While fetal heart rate monitoring is time-honored and widely practiced, its intuitively apparent benefits have not been realized in clinical trials (1–3). One possible explanation is the qualitative and categorical nature of its interpretation, with the characteristic abnormalities of reduced variability and transient decelerations being identified by eye. It remains a completely reasonable hypothesis that an improved and quantitative analysis of fetal heart rate patterns might lead to improved outcome.

Quantitative analysis of heart rate variability in adults is a well-advanced science. The abnormality of interest, though, is fundamentally different. Adults with many kinds of illness have reduced heart rate variability, but do not have transient decelerations. As a result, the workhorse analytical measures used in the study of adults do not discriminate normal fetal heart rate records from abnormal. Hence there is ripe opportunity for newer approaches to mathematical analysis, especially those from the exciting field of nonlinear dynamical analysis, or chaos theory.

A mathematician sees the transient decelerations (or accelerations) as cusps on a wave and calls them singularities. The shape of the cusp – called the degree or sharpness of the singularity – can be measured by the Holder exponent. This measure is extrapolated from calculations performed on pairs of data points with varying time lags in-between them, and characterizes the limiting behavior of adjacent heartbeats.
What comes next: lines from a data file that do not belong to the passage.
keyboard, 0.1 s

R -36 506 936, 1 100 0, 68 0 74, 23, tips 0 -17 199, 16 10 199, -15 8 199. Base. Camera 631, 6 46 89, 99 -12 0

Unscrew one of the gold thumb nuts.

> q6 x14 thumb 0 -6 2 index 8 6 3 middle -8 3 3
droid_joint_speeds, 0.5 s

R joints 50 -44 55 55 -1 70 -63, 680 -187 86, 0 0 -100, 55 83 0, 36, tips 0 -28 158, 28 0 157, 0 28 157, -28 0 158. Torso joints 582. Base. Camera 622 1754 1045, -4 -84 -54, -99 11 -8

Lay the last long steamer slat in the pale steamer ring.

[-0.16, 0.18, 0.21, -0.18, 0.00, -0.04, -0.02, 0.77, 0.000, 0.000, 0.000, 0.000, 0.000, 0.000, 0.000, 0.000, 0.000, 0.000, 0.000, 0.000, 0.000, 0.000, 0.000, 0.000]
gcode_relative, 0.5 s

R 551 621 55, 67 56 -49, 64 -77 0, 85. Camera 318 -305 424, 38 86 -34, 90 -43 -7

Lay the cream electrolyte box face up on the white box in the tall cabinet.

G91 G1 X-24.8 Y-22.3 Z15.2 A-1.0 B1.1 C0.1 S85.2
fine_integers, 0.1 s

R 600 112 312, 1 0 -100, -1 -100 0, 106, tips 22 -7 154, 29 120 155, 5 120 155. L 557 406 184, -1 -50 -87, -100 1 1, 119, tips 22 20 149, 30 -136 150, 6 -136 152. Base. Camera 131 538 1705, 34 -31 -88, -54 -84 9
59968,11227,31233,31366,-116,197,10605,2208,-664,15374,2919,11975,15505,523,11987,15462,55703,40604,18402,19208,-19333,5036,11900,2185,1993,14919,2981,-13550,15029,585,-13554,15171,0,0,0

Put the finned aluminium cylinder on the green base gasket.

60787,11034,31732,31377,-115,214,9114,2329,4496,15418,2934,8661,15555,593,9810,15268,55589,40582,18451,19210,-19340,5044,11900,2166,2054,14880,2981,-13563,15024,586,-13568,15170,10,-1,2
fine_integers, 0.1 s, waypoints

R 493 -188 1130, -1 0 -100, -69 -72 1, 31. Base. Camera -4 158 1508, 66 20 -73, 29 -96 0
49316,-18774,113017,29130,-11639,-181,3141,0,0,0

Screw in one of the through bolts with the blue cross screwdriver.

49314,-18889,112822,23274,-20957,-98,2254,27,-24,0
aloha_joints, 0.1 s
The Holder exponent is related to the important concept of fractal dimension that is central to chaos theory.

Traditionally, mathematical models of heart rate dynamics have a Holder exponent that remains the same, and the models are thus called monofractal(4). Recently, analysis of heart rate records has produced the surprising result that the Holder exponent changes with time. As a result, heart rate control has been described as a multifractal process, and the range of Holder exponents found in such a record is called the singularity spectrum. Notably, heart rate dynamics for healthy adults are multifractal – with a broad singularity spectrum – while in congestive heart failure the process is monofractal (5). This finding presents new challenges and opportunities for developing novel heart rate variability measures for identifying illness and for understanding the physiology of heart rate dynamics (6). Tutorials, software, and test data for multifractal analysis and other heart rate analysis methods from the field of nonlinear dynamics are available at the National Center Of Research Resources PhysioNet web site (www.physionet.org).
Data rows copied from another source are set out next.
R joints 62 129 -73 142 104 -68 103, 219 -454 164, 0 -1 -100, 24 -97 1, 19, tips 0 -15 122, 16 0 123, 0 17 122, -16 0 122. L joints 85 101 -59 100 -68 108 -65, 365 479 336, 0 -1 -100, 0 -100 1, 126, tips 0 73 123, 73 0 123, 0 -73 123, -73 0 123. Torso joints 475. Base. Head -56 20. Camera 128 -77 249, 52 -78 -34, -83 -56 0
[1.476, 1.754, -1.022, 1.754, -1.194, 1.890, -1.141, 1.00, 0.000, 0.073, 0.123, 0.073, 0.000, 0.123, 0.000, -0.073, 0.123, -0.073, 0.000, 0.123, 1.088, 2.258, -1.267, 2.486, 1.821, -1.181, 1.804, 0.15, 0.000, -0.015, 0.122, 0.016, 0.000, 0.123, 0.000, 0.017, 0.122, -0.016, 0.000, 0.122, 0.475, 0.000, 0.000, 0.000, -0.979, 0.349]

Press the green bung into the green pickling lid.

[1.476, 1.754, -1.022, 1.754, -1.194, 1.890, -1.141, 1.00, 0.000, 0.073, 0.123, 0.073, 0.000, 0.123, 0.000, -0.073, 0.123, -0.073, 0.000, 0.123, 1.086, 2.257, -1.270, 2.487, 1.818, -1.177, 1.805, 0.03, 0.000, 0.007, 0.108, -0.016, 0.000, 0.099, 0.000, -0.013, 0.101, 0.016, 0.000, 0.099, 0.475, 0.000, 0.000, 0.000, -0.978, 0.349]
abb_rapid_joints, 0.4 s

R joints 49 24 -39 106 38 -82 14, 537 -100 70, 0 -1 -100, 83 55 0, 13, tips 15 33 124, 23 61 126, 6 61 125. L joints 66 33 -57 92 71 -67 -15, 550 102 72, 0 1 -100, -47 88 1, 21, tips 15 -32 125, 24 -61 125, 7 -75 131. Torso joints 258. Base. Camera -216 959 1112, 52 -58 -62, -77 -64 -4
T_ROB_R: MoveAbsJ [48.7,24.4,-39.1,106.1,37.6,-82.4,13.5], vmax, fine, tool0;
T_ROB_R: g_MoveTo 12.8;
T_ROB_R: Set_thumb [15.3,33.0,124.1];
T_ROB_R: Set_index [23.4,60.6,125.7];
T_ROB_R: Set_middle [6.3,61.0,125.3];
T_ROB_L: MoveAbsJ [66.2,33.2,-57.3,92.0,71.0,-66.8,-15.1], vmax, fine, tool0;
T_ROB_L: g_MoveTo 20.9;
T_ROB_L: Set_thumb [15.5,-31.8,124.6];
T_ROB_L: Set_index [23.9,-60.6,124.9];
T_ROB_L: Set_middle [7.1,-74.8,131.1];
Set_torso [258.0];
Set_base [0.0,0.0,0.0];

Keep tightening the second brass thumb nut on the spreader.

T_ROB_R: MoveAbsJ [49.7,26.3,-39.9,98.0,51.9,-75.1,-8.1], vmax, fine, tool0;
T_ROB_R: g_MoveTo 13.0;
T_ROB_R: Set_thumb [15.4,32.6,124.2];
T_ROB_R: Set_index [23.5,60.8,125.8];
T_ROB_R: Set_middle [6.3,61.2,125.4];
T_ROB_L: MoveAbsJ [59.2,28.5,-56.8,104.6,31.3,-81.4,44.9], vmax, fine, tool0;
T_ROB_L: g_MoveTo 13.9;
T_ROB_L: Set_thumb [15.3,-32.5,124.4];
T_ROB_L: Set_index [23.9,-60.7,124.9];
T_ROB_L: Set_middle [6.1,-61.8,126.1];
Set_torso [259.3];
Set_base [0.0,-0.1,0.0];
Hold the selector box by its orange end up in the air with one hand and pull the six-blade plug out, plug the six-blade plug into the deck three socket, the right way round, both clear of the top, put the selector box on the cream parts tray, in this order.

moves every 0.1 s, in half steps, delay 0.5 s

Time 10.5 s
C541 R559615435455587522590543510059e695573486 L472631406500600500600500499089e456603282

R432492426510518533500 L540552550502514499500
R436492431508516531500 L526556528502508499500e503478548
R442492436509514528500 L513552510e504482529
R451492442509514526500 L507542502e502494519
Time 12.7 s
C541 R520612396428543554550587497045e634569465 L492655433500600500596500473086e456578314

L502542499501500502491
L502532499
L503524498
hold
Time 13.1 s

In this issue, Yum and Kim apply to fetal heart rate data some of the same multifractal analytical techniques that have been successfully used in studies of adults (7). In particular, a measure derived from the singularity spectrum, called the very short-term intermittency, is used as a heart rate index to measure the severity of transient decelerations. The very important new finding is that this new measure is highly correlated with the gestational age of the fetus. Moreover, the correlation is significantly higher than that obtained with traditional measures, such as mean, SD, low frequency power, and high frequency power of the heart rate data. The very short-term intermittency is also shown to have a higher correlation than measures of monofractal processes. In addition to pointing to a multifractal nature of fetal heart rate dynamics, this promising result suggests that these kinds of novel mathematical approaches can be successfully used to assess fetal health and development.
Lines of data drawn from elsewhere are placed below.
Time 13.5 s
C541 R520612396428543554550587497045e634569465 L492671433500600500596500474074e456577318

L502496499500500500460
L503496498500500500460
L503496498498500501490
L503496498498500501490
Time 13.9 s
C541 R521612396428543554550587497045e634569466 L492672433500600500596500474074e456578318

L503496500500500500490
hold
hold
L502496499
Work remains on possible refinements to the method. First, the method used to calculate the measure, sometimes called the structure function approach, is cumbersome and somewhat subjective. It might be profitably replaced by a more recent approach using wavelet analysis (8, 9). Second, the measure is calculated separately for time increments of 4 to 16 heart beats (very short term) versus 32 to 128 beats (short term) and does not capture information directly from adjacent beat correlations. Finally, and most importantly, the mathematical mechanistic link between the proposed measure and the severity of transient decelerations remains to be established formally. None of these areas for further research, however, precludes investigating the use of this new heart rate index as an aid for fetal health care.

What is the physiologic mechanism of the reduced variability and transient decelerations in distressed fetuses? This crucial question remains almost entirely open. In the final analysis, the timing of threshold depolarizations of sinus node cells is determined by ion channel activity, a process highly regulated by intracellular signal transduction processes. It is tantalizing to speculate that circulating peptide regulator factors called cytokines, which are known both to increase early in the course of sepsis and to alter signal transduction processes, are causally involved. Cytokines have been implicated in fetal distress resulting in perinatal asphyxia with hypoxic-ischemic encephalopathy (10–16) and in neonatal sepsis (17). Interestingly, premature newborn infants have the same abnormal heart rate characteristics of reduced variability and transient decelerations early in the course of sepsis and sepsis-like illness (18). This clinical syndrome, which has been called the systemic inflammatory response syndrome, or SIRS, has been clearly linked to cytokines in a variety of illnesses (19, 20).

It will be exciting to see how the new sciences of nonlinear dynamics/chaos theory and cellular signaling can join forces to elucidate basic mechanisms of disease and to produce new and useful clinical tools.